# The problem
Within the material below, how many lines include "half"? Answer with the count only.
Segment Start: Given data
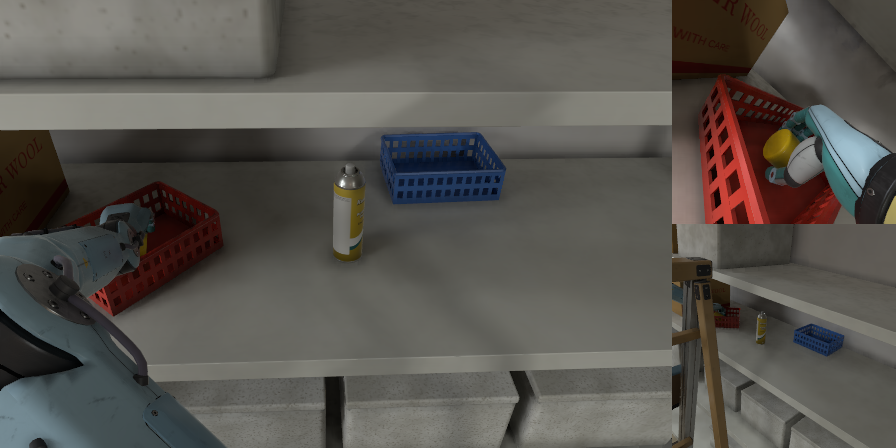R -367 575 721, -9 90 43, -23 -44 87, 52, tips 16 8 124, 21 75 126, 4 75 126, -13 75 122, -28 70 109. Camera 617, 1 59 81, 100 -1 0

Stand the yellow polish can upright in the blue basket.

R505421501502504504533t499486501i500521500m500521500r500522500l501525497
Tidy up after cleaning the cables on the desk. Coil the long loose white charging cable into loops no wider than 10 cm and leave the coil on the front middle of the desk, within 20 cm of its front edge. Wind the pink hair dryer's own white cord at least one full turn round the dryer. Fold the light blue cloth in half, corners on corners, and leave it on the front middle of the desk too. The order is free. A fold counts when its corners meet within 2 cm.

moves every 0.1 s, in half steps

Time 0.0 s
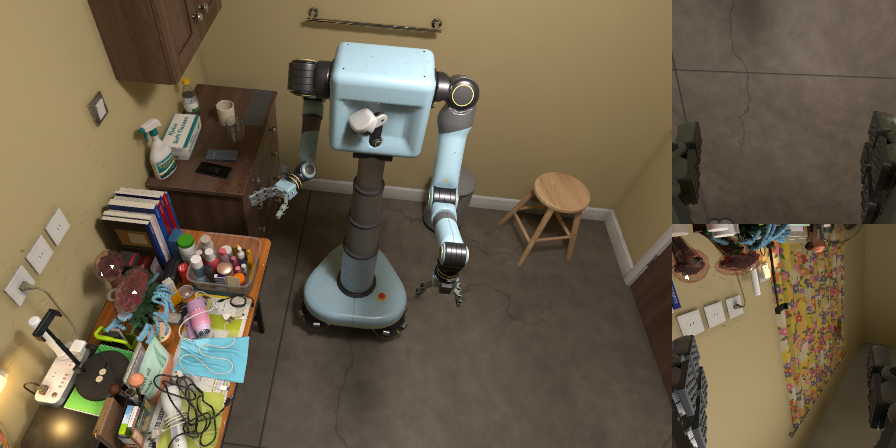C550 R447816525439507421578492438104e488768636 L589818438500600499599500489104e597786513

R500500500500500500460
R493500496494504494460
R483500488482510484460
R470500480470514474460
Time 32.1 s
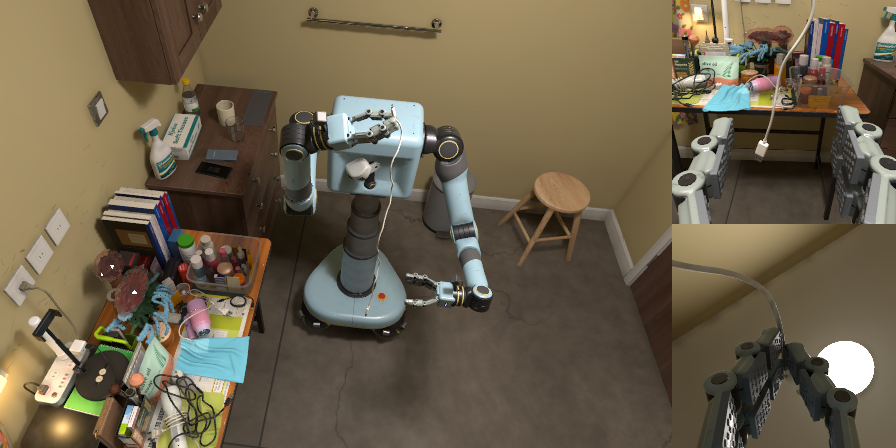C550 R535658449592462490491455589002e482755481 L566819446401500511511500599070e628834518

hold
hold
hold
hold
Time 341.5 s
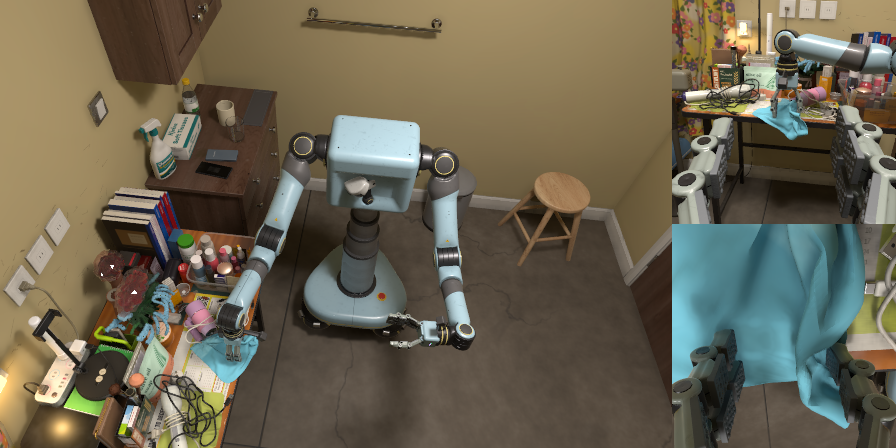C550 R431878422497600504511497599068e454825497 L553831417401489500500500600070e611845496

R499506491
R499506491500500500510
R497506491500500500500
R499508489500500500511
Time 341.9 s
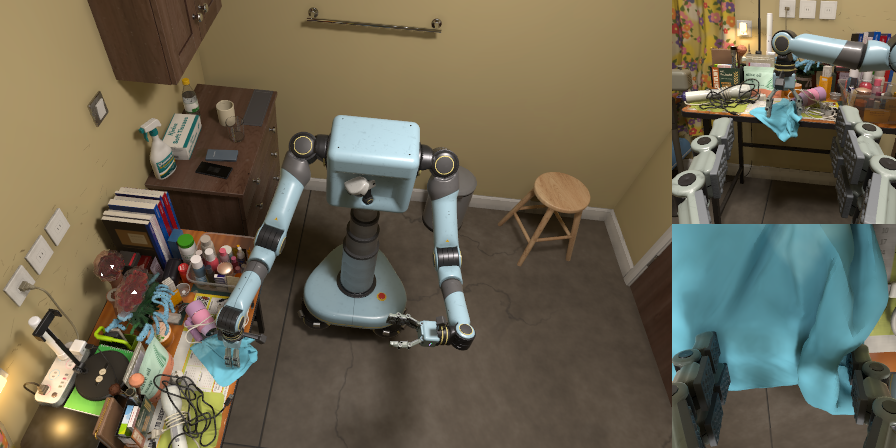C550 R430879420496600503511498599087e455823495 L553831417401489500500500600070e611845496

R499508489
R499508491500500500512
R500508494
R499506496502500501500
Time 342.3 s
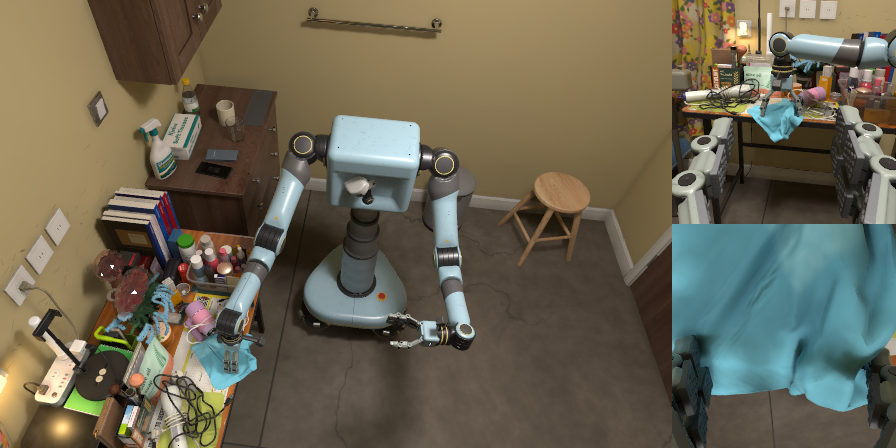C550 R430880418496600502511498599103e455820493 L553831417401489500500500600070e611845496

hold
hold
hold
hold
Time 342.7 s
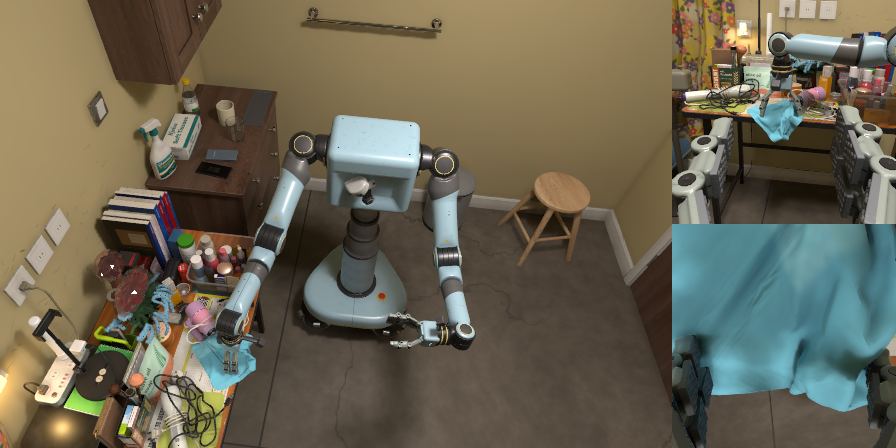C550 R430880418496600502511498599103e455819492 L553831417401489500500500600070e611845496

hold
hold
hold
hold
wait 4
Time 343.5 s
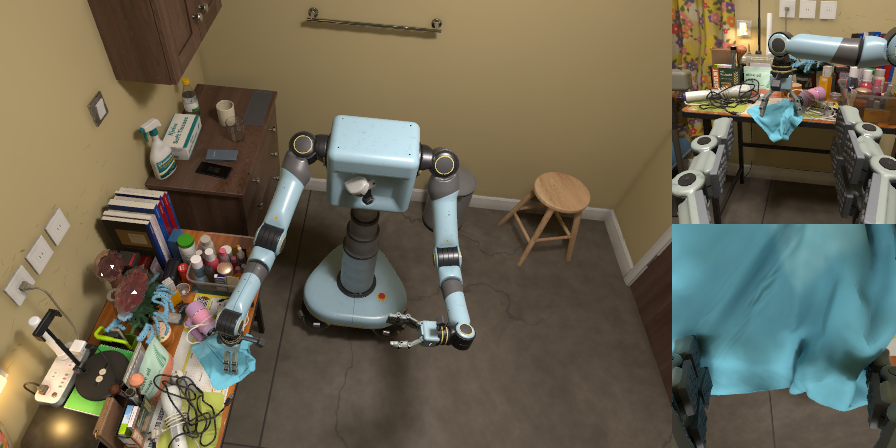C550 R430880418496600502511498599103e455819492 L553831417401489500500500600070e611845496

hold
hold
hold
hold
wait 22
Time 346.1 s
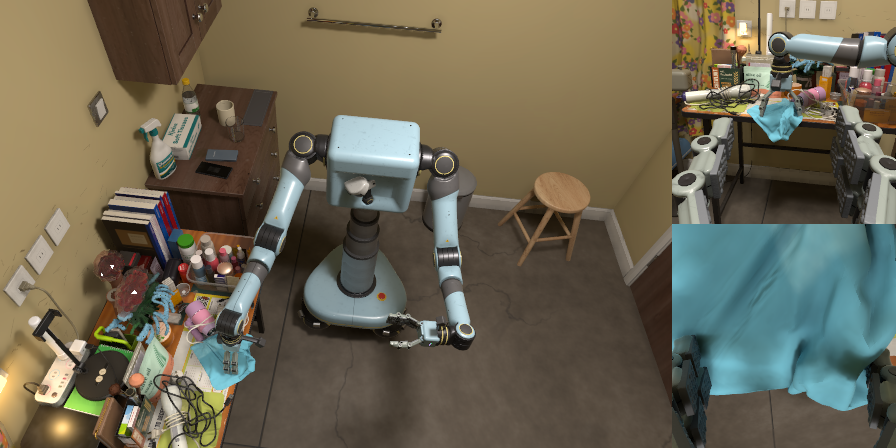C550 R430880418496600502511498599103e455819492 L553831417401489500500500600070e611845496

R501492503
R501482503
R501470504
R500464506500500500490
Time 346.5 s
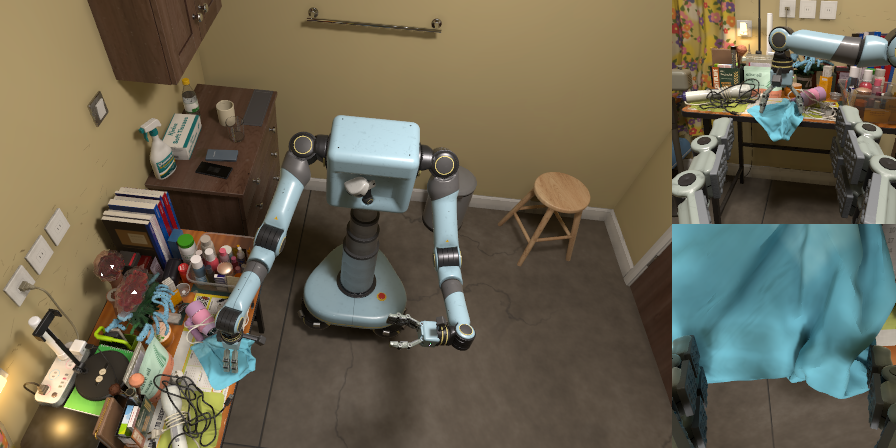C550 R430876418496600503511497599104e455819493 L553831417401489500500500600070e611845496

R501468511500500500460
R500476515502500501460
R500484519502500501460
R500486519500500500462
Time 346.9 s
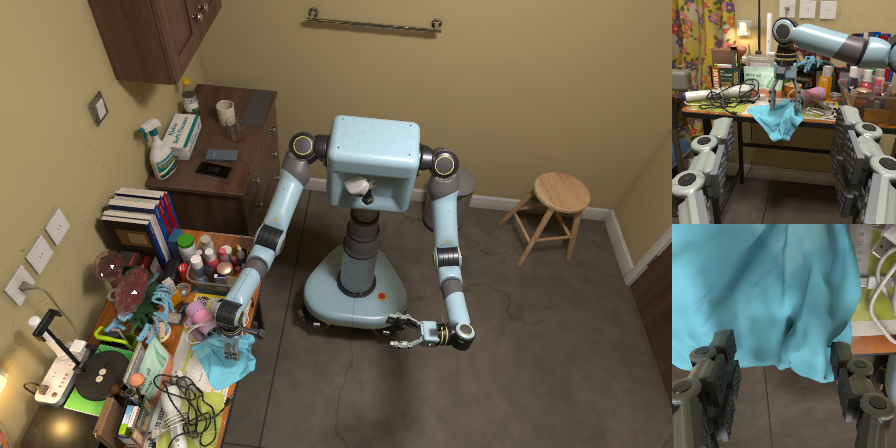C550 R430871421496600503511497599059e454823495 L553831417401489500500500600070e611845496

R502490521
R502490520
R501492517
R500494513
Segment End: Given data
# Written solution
2